Parallèlement l’écologie devient aussi un objet des relations internationales. L’Unesco organise en septembre 1968 à Paris une conférence d’experts pour discuter de la gestion de l’environnement. C’est l’émergence internationale du concept de biosphère et de l’approche systémique. Le programme L’Homme et la Biosphère est lancé pour structurer un réseau de recherche et d’expertise international qui articule sciences naturelles et sciences sociales. Et l’ONU va plus loin le 3 décembre 1968. Elle adopte une résolution proposée par la Suède en vue d’organiser une conférence des Nations unies sur l’environnement humain (CNUED). C’est que les programmes de coopération scientifique, la médiatisation des coûts du progrès et les profondes mutations opérées par la croissance poussent à une prise de conscience et obligent à réagir. Le premier Sommet de la Terre se tient à Stockholm du 5 au 16 juin 1972 et bénéficie du succès du rapport du Club de Rome qui influence jusqu’aux plus hautes instances politiques européennes, puisque le vice-président de la Commission européenne, le socialiste hollandais Sicco Mansholt, écrit dès février 1972 une lettre à l’adresse de son président faisant de la transition vers une économie plus sobre une priorité, avant de devenir lui-même, au mois de mars suivant, président et d’appeler pendant le sommet à une « croissance en dessous de zéro » pour instituer une société du bien-être plutôt que du « toujours plus ». Il a pour slogan officiel : « Une seule Terre », titre du rapport préparatoire remis par l’économiste Barbara Ward et l’écologue René Dubos, aidés par un comité de 152 conseillers, qui pointent deux causes aux problèmes environnementaux : l’industrialisation et la pauvreté.

Mais l’universalisme affiché est miné par la guerre du Vietnam. L’URSS et les pays de l’Est boycottent le sommet pour protester contre l’éviction de l’Allemagne de l’Est. 113 Etats n’en sont pas moins représentés pour la conférence internationale la plus importante jamais organisée. Le Tiers monde craint lui que l’impératif écologique mis en avant par l’Occident ne vienne faire obstacle à son développement. Cependant ces tensions Est-Ouest et Nord-Sud, si elles constituent un frein, n’empêchent pas les négociations d’aboutir, chaque décision recherchant le consensus, quitte pour cela à tenir des réunions préparatoires avec les parties prenantes. La conférence fait ainsi converger l’ensemble des Etats vers une « Déclaration de Stockholm sur l’environnement » rassemblant 26 principes qui reconnaissent l’épée de Damoclès écologique et s’engagent à préserver le patrimoine environnemental nécessaire à la reproduction de l’humanité. Mais les intérêts particuliers obligent à un accord minimal.

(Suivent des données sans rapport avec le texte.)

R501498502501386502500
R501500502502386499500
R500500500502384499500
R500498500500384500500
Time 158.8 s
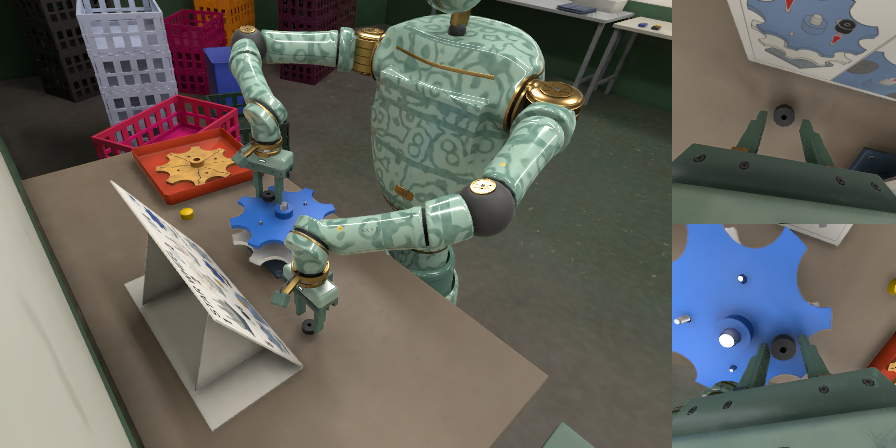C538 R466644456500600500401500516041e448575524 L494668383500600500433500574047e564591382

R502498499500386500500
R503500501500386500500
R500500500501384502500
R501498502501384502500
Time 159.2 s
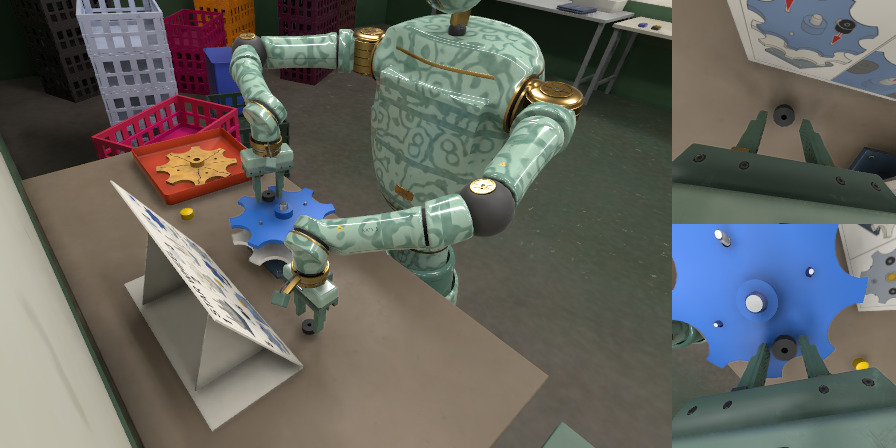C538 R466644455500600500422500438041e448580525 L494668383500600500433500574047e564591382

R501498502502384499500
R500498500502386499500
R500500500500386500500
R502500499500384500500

Les Etats du Sud obtiennent que ces exigences soient conditionnées et mises au service de leur développement et ceux du Nord que prime leur souveraineté dans l’exploitation de leurs ressources. Autant de coups de canif dans une « écopolitique mondiale » qui déjà, en voulant contenter tout le monde, peine à imposer ses mesures, signe de la difficulté d’articuler le local au global. Un « Plan d’action » porteur de 109 recommandations est quand même adopté pour évaluer l’environnement, le gérer et soutenir les activités nationales. Enfin, ces efforts s’accompagnent de deux créations institutionnelles de financement et de coordination : un Fonds volontaire pour financer les programmes et la recherche et le Programme des Nations unies pour l’environnement (PNUE).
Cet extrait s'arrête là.